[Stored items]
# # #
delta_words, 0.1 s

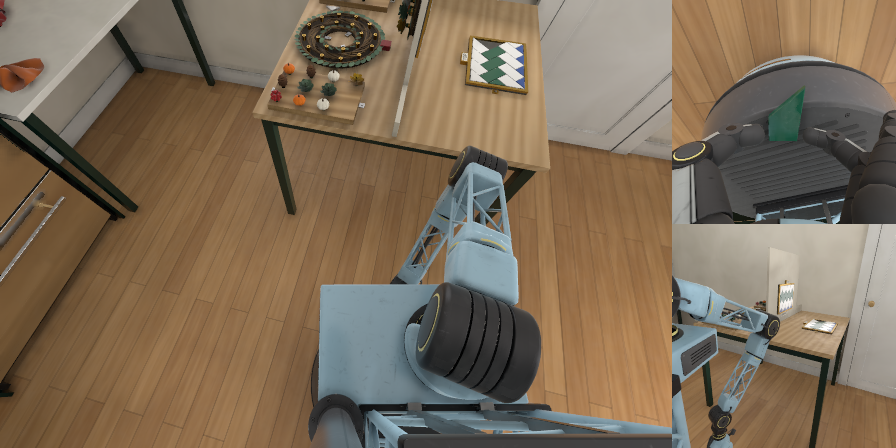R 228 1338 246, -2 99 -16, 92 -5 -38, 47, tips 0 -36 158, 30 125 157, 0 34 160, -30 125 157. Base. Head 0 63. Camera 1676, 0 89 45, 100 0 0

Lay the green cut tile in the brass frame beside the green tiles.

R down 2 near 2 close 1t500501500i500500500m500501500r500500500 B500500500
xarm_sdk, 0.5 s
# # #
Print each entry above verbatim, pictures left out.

delta_words, 0.1 s

R 228 1338 246, -2 99 -16, 92 -5 -38, 47, tips 0 -36 158, 30 125 157, 0 34 160, -30 125 157. Base. Head 0 63. Camera 1676, 0 89 45, 100 0 0

Lay the green cut tile in the brass frame beside the green tiles.

R down 2 near 2 close 1t500501500i500500500m500501500r500500500 B500500500
xarm_sdk, 0.5 s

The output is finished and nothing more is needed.